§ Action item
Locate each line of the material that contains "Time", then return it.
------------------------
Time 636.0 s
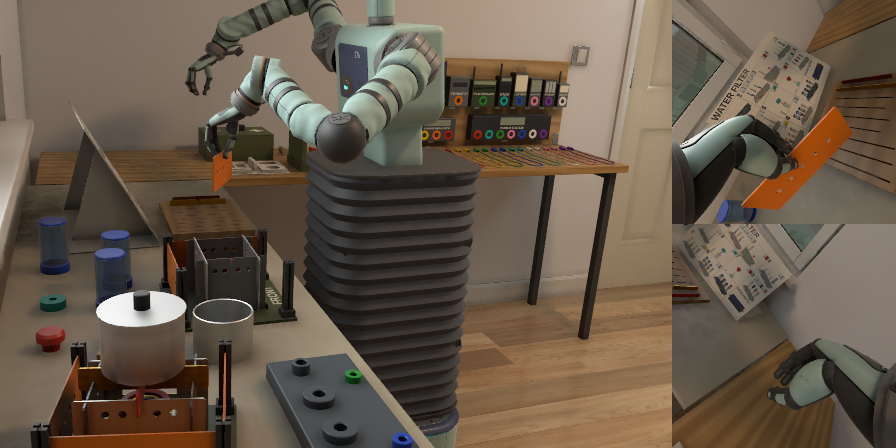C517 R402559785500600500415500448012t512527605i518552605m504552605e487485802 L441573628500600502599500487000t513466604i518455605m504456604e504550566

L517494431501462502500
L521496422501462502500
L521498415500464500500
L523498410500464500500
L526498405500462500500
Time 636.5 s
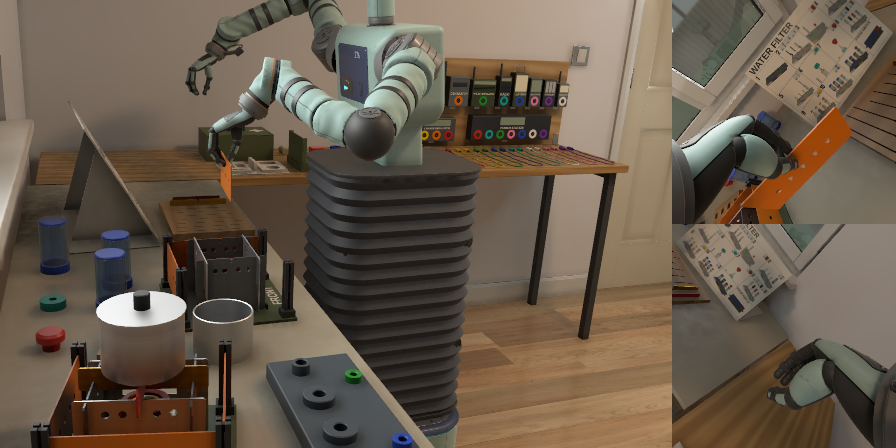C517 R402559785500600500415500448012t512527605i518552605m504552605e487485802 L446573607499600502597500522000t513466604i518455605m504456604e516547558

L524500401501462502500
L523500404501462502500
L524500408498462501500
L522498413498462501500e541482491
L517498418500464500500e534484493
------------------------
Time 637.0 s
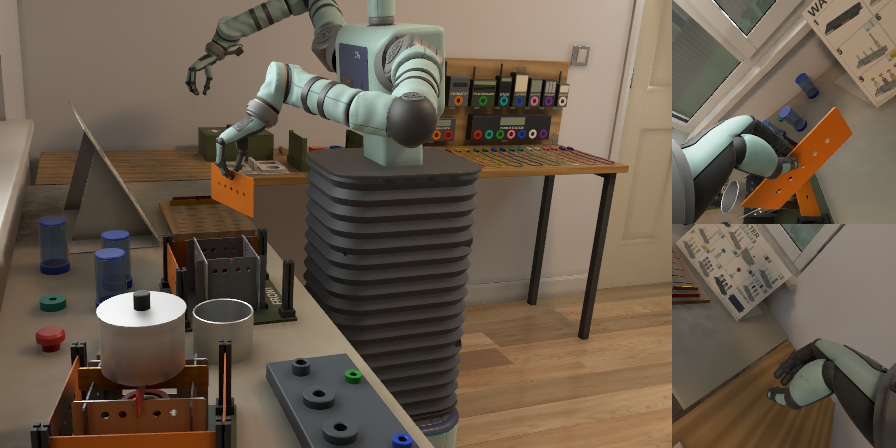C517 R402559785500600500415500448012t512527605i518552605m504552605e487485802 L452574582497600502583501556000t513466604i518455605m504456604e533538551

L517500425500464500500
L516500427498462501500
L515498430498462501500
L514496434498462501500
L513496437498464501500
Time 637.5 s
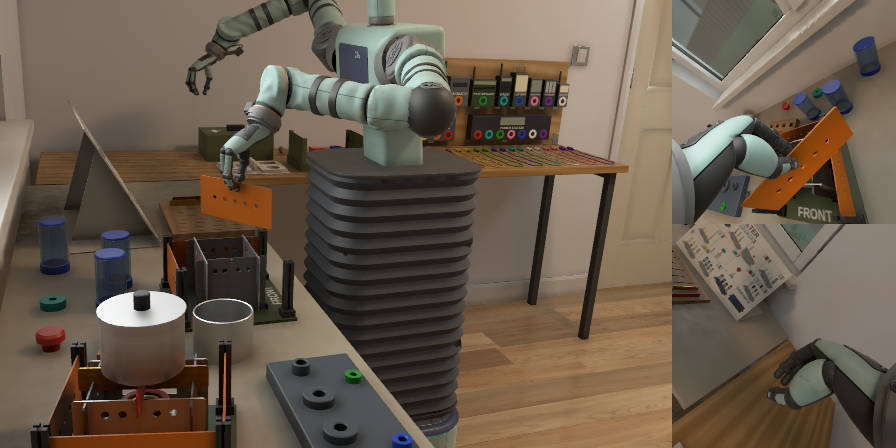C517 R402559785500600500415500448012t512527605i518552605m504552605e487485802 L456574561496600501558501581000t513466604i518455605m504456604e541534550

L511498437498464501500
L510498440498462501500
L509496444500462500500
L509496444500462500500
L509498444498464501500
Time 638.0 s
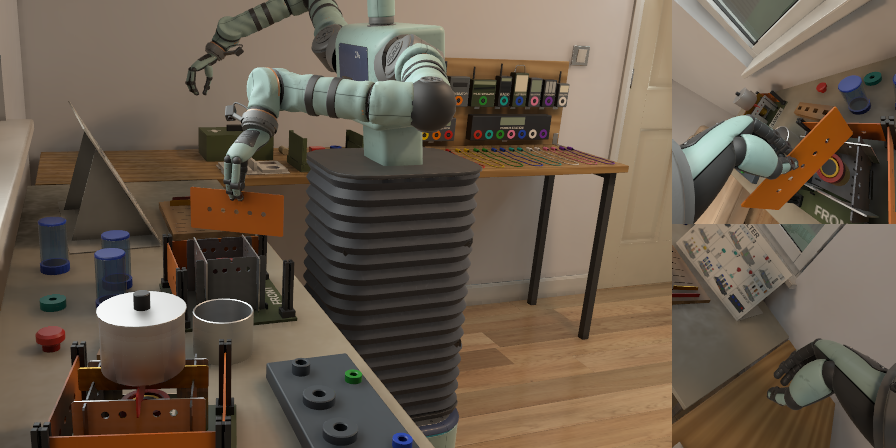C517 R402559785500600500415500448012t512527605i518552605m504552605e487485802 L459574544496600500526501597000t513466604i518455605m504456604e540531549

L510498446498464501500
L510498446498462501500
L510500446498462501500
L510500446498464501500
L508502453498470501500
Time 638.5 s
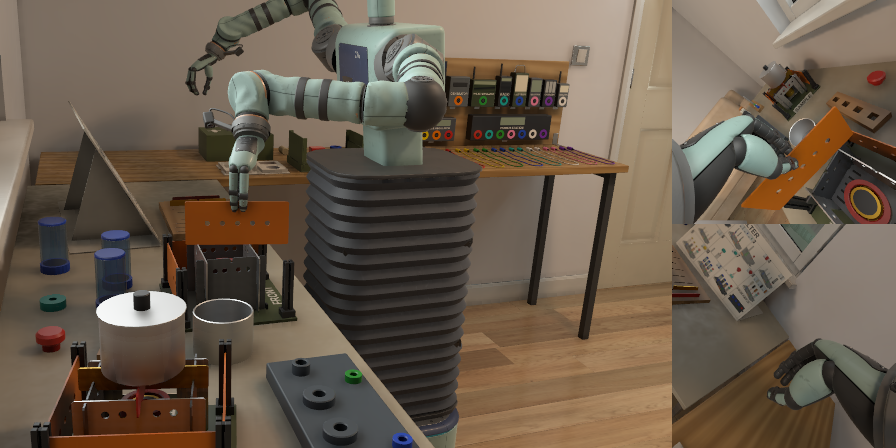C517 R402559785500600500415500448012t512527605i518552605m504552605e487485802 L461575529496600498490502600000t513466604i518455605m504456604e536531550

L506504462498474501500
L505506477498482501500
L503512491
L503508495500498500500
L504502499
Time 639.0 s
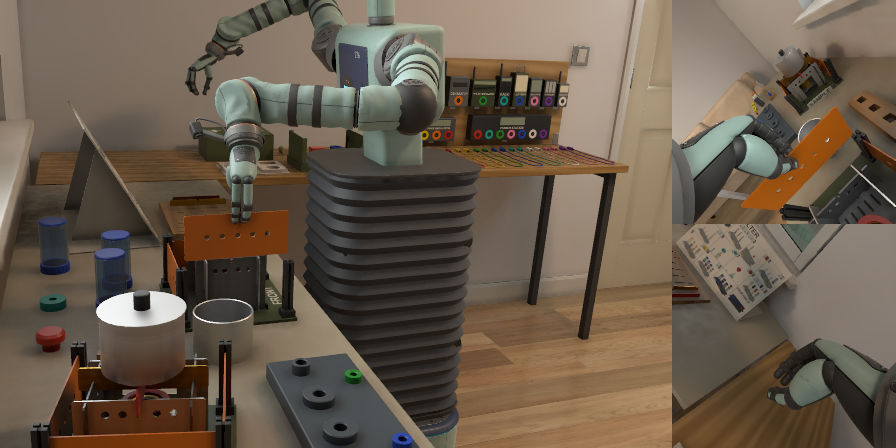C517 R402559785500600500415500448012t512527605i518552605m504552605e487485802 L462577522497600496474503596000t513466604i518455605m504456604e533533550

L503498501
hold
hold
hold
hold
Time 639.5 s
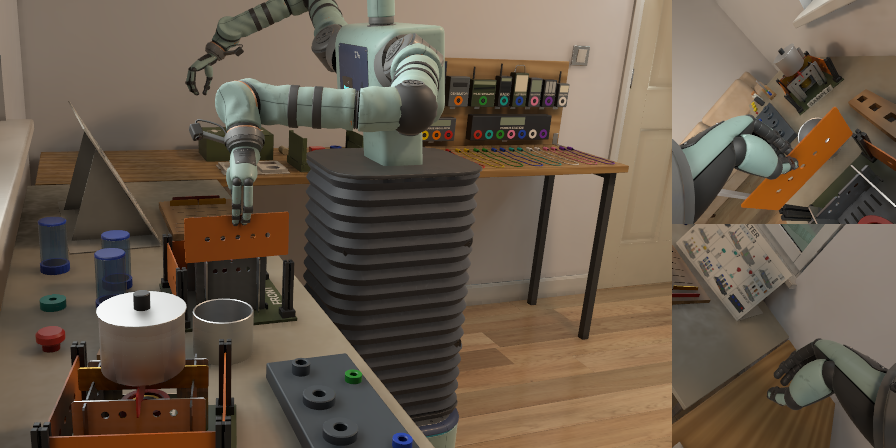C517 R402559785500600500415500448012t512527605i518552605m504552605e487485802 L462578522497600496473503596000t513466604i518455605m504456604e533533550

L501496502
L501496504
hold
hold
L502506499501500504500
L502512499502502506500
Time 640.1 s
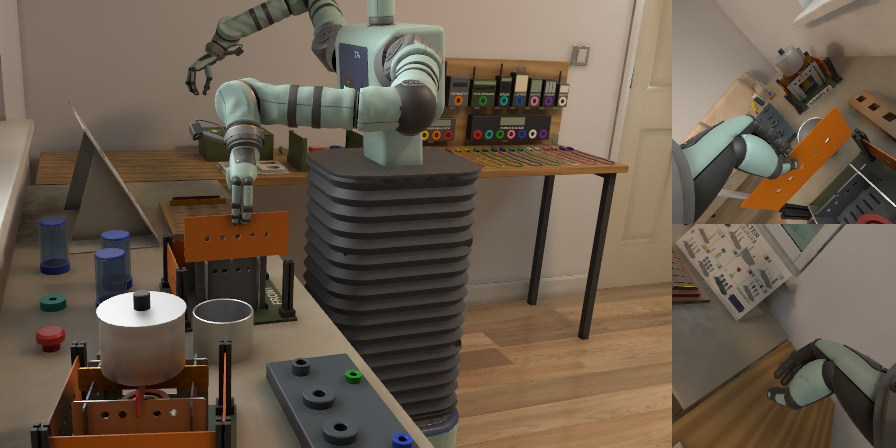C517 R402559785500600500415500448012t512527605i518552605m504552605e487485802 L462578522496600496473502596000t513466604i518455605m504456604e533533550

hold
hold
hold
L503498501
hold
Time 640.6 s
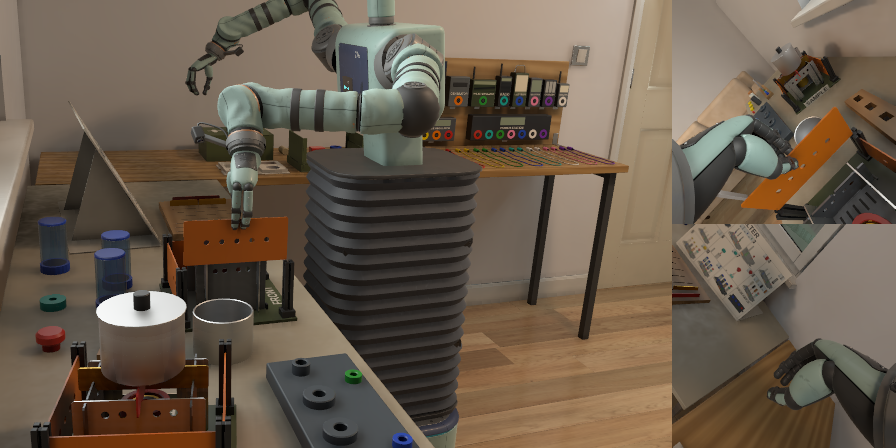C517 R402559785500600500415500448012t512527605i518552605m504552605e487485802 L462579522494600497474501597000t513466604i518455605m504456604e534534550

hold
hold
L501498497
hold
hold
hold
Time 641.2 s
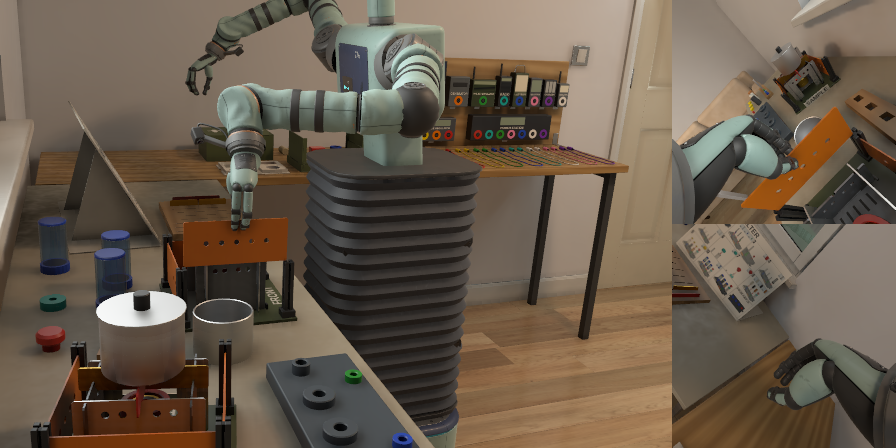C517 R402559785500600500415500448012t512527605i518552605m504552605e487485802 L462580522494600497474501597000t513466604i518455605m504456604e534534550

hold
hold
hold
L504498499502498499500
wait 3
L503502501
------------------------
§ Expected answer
Time 636.0 s
Time 636.5 s
Time 637.0 s
Time 637.5 s
Time 638.0 s
Time 638.5 s
Time 639.0 s
Time 639.5 s
Time 640.1 s
Time 640.6 s
Time 641.2 s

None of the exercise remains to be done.